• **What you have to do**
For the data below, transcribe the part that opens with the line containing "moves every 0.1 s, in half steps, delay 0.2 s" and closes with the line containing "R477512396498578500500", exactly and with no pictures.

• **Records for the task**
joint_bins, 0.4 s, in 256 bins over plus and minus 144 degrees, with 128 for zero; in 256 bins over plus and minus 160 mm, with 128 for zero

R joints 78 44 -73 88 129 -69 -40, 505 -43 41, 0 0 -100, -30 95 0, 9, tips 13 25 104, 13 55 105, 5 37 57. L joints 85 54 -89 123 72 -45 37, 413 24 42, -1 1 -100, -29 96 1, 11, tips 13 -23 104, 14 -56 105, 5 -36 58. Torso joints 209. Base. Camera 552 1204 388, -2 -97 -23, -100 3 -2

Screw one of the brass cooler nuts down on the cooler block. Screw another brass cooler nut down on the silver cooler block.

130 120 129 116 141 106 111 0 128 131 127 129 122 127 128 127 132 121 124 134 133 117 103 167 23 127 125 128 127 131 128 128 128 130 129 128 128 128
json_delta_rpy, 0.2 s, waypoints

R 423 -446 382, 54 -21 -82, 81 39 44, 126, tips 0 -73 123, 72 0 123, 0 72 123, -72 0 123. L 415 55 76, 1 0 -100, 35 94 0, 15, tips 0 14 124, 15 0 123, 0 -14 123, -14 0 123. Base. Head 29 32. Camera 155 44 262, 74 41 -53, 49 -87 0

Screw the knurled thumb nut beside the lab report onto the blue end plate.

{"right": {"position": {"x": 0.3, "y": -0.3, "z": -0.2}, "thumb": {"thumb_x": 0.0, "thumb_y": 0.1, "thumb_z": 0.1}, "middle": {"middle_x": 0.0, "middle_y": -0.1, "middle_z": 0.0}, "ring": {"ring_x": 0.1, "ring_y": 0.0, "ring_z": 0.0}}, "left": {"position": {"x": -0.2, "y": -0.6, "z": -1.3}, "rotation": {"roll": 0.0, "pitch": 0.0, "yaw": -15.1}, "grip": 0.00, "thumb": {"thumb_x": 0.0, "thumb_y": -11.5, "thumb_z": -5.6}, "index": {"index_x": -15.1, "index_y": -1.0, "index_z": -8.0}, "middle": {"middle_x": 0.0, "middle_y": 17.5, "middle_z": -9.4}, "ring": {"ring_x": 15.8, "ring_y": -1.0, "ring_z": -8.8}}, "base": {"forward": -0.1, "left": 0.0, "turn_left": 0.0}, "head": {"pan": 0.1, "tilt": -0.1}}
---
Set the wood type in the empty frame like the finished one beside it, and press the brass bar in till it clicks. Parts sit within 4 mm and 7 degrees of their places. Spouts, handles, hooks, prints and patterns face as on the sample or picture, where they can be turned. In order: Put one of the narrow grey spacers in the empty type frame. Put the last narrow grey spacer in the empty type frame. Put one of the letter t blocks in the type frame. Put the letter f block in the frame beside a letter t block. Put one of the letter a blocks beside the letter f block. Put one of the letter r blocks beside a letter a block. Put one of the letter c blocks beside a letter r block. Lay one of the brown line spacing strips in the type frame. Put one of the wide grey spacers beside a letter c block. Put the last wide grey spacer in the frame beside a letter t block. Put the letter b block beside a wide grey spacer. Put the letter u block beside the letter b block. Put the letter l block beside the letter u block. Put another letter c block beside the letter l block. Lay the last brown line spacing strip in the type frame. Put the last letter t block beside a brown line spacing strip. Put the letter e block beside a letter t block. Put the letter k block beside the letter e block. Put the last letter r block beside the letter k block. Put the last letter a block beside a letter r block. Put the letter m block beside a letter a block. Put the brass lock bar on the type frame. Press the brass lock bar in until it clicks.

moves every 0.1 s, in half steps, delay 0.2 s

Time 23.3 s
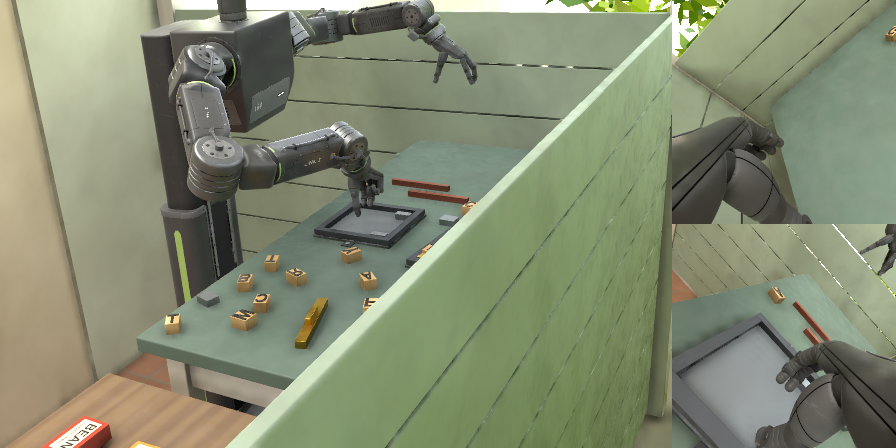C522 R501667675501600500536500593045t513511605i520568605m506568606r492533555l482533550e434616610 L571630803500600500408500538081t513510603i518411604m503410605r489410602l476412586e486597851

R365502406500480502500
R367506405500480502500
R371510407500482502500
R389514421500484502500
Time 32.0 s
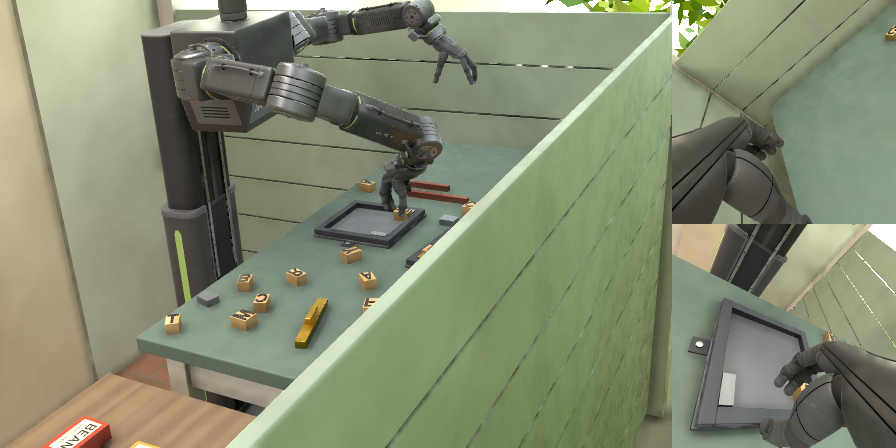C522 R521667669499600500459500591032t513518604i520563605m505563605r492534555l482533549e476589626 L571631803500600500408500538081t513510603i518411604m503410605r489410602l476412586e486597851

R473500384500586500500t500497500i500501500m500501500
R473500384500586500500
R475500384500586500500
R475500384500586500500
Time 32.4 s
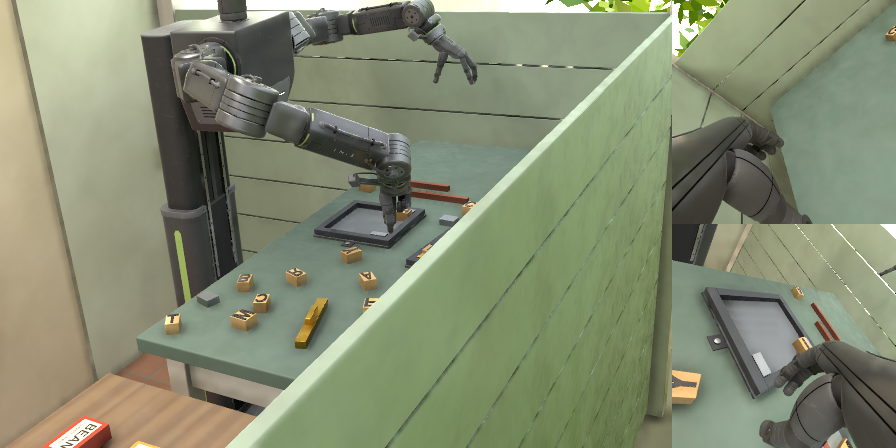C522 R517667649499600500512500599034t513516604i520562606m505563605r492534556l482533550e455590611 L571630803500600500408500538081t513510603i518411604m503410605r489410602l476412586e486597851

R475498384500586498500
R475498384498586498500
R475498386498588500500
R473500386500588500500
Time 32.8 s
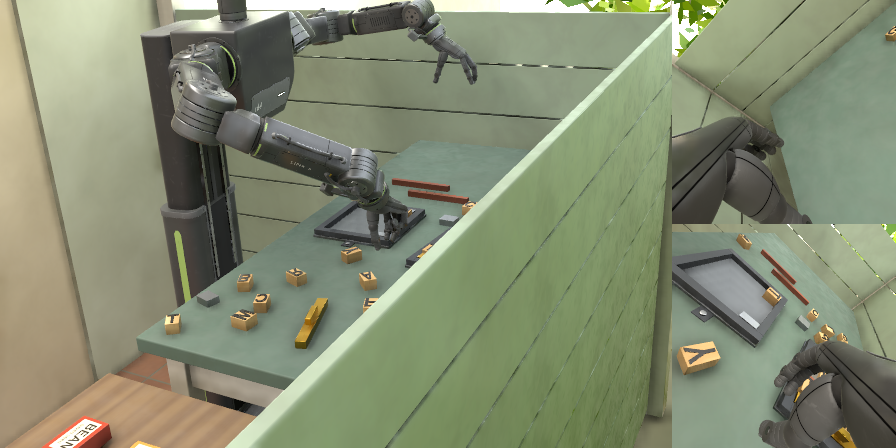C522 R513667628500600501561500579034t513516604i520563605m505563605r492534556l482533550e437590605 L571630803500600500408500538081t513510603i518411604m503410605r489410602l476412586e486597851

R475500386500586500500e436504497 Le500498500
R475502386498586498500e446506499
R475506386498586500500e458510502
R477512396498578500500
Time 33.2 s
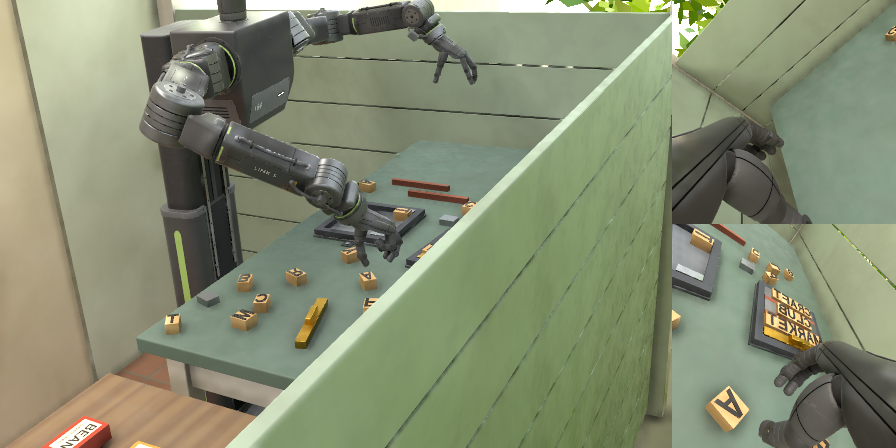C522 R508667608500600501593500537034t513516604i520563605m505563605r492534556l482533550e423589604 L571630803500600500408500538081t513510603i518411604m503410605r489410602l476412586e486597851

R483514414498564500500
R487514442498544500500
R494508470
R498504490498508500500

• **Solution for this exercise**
moves every 0.1 s, in half steps, delay 0.2 s

Time 23.3 s
C522 R501667675501600500536500593045t513511605i520568605m506568606r492533555l482533550e434616610 L571630803500600500408500538081t513510603i518411604m503410605r489410602l476412586e486597851

R365502406500480502500
R367506405500480502500
R371510407500482502500
R389514421500484502500
Time 32.0 s
C522 R521667669499600500459500591032t513518604i520563605m505563605r492534555l482533549e476589626 L571631803500600500408500538081t513510603i518411604m503410605r489410602l476412586e486597851

R473500384500586500500t500497500i500501500m500501500
R473500384500586500500
R475500384500586500500
R475500384500586500500
Time 32.4 s
C522 R517667649499600500512500599034t513516604i520562606m505563605r492534556l482533550e455590611 L571630803500600500408500538081t513510603i518411604m503410605r489410602l476412586e486597851

R475498384500586498500
R475498384498586498500
R475498386498588500500
R473500386500588500500
Time 32.8 s
C522 R513667628500600501561500579034t513516604i520563605m505563605r492534556l482533550e437590605 L571630803500600500408500538081t513510603i518411604m503410605r489410602l476412586e486597851

R475500386500586500500e436504497 Le500498500
R475502386498586498500e446506499
R475506386498586500500e458510502
R477512396498578500500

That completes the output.